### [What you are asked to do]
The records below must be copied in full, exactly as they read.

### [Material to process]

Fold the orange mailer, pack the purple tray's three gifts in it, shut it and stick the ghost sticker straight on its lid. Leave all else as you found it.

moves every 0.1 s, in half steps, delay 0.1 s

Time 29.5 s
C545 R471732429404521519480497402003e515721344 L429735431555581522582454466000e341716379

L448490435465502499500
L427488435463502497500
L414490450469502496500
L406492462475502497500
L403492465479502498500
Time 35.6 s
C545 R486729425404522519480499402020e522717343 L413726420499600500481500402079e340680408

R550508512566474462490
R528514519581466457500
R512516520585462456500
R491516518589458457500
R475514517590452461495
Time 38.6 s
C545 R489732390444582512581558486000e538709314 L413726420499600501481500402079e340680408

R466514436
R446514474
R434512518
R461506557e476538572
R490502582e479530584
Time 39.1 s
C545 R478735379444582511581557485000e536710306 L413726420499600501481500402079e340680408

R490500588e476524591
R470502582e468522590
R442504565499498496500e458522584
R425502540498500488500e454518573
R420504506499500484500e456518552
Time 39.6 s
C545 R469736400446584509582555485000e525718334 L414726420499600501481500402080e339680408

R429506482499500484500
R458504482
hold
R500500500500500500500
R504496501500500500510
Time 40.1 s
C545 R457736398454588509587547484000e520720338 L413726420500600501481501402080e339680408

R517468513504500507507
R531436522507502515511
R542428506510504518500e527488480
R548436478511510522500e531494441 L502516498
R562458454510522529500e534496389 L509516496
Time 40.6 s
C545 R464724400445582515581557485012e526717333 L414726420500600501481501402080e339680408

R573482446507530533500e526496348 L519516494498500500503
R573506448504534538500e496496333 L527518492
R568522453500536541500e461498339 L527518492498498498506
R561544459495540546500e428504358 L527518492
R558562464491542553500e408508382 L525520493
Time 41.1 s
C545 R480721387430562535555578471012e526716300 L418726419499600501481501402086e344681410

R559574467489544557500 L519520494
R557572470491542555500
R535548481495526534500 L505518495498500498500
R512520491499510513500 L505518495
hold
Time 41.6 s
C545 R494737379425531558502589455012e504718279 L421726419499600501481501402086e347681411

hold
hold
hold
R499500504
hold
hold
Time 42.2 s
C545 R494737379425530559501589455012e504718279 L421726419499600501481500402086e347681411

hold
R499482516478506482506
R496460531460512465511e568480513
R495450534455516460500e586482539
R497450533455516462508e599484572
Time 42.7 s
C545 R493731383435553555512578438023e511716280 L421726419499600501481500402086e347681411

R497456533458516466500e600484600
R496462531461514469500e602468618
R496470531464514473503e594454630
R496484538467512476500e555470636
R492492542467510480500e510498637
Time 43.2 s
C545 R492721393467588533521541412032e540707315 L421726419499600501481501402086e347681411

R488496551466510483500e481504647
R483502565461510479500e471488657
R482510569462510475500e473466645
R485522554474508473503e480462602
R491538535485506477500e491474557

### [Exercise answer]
Fold the orange mailer, pack the purple tray's three gifts in it, shut it and stick the ghost sticker straight on its lid. Leave all else as you found it.

moves every 0.1 s, in half steps, delay 0.1 s

Time 29.5 s
C545 R471732429404521519480497402003e515721344 L429735431555581522582454466000e341716379

L448490435465502499500
L427488435463502497500
L414490450469502496500
L406492462475502497500
L403492465479502498500
Time 35.6 s
C545 R486729425404522519480499402020e522717343 L413726420499600500481500402079e340680408

R550508512566474462490
R528514519581466457500
R512516520585462456500
R491516518589458457500
R475514517590452461495
Time 38.6 s
C545 R489732390444582512581558486000e538709314 L413726420499600501481500402079e340680408

R466514436
R446514474
R434512518
R461506557e476538572
R490502582e479530584
Time 39.1 s
C545 R478735379444582511581557485000e536710306 L413726420499600501481500402079e340680408

R490500588e476524591
R470502582e468522590
R442504565499498496500e458522584
R425502540498500488500e454518573
R420504506499500484500e456518552
Time 39.6 s
C545 R469736400446584509582555485000e525718334 L414726420499600501481500402080e339680408

R429506482499500484500
R458504482
hold
R500500500500500500500
R504496501500500500510
Time 40.1 s
C545 R457736398454588509587547484000e520720338 L413726420500600501481501402080e339680408

R517468513504500507507
R531436522507502515511
R542428506510504518500e527488480
R548436478511510522500e531494441 L502516498
R562458454510522529500e534496389 L509516496
Time 40.6 s
C545 R464724400445582515581557485012e526717333 L414726420500600501481501402080e339680408

R573482446507530533500e526496348 L519516494498500500503
R573506448504534538500e496496333 L527518492
R568522453500536541500e461498339 L527518492498498498506
R561544459495540546500e428504358 L527518492
R558562464491542553500e408508382 L525520493
Time 41.1 s
C545 R480721387430562535555578471012e526716300 L418726419499600501481501402086e344681410

R559574467489544557500 L519520494
R557572470491542555500
R535548481495526534500 L505518495498500498500
R512520491499510513500 L505518495
hold
Time 41.6 s
C545 R494737379425531558502589455012e504718279 L421726419499600501481501402086e347681411

hold
hold
hold
R499500504
hold
hold
Time 42.2 s
C545 R494737379425530559501589455012e504718279 L421726419499600501481500402086e347681411

hold
R499482516478506482506
R496460531460512465511e568480513
R495450534455516460500e586482539
R497450533455516462508e599484572
Time 42.7 s
C545 R493731383435553555512578438023e511716280 L421726419499600501481500402086e347681411

R497456533458516466500e600484600
R496462531461514469500e602468618
R496470531464514473503e594454630
R496484538467512476500e555470636
R492492542467510480500e510498637
Time 43.2 s
C545 R492721393467588533521541412032e540707315 L421726419499600501481501402086e347681411

R488496551466510483500e481504647
R483502565461510479500e471488657
R482510569462510475500e473466645
R485522554474508473503e480462602
R491538535485506477500e491474557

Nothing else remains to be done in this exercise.